Procos rappelle en outre que, selon les secteurs, les commerces réalisent de 25 à 50% de leur chiffre d’affaires en novembre-décembre. Période désormais officiellement amputée du mois de novembre. “Aucun niveau d’aides ne permettrait aux entreprises de faire face à un mois de décembre fermé !”, pointe l’organisme, qui évoque des stocks en entrepôts et magasins beaucoup plus élevés qu’en mars-avril. 

“Ce stock doit être financé et ne peut l’être que par les ventes qui servent à payer les fournisseurs”, pointe Procos. “Cet important besoin de fonds de roulement en fin d’année rend très fragile de nombreuses enseignes de toutes tailles. Chacun a conscience des difficultés des petits commerçants bien entendu, mais la fragilité des réseaux plus grands (PME, ETI, Grandes entreprises) est totalement sous-estimée y compris ceux qui étaient en bonne santé en début d’année 2020”. C'est pourquoi Laurence Paganini, la présidente de Procos, appelle à la mise "en place d'un véritable plan de sauvetage à la hauteur des enjeux sociaux, du risque de fermeture de milliers de magasins et de défaillance de réseaux entier".

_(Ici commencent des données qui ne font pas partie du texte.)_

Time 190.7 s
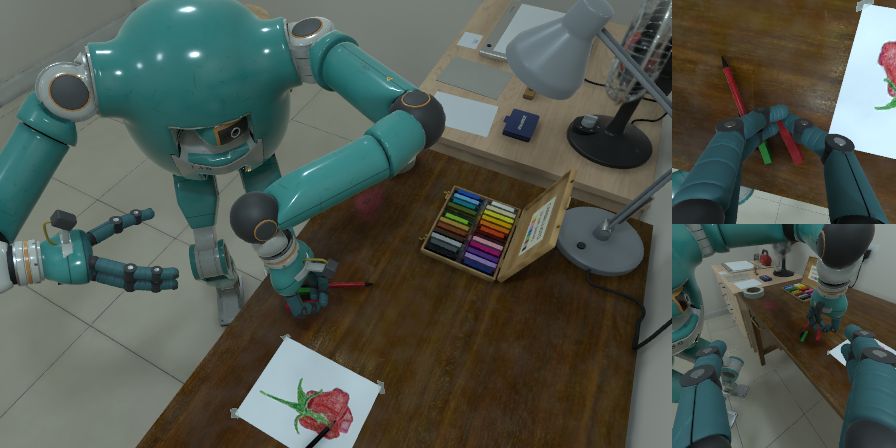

Un revenge shopping en décembre ?



Cet état des lieux augure d'un impact lourd pour nombre d'acteurs de l'habillement qu'ils soient grands ou petits. L'observatoire de l'Institut Français de la Mode a planché sur ce sujet et a dressé trois scénarios suite à l'annonce du reconfinement. "Si le confinement se prolonge en décembre et qu'il n'y a pas de réouverture, nous estimons que le recul serait de 27% par rapport à 2019, estime Gildas Minvielle. Notre scénario optimiste d'un repli de 20% s'appuie sur un retour rapide à la normale de l'ouverture des points de vente. Mais avec les annonces du Premier ministre, l'hypothèse de terminer l'année à -24% dans l'habillement semble la plus juste". Le marché de l'habillement (hors chaussures), dont le périmètre était estimé à un peu plus de 30 milliards d'euros, perdrait ainsi un quart de sa valeur.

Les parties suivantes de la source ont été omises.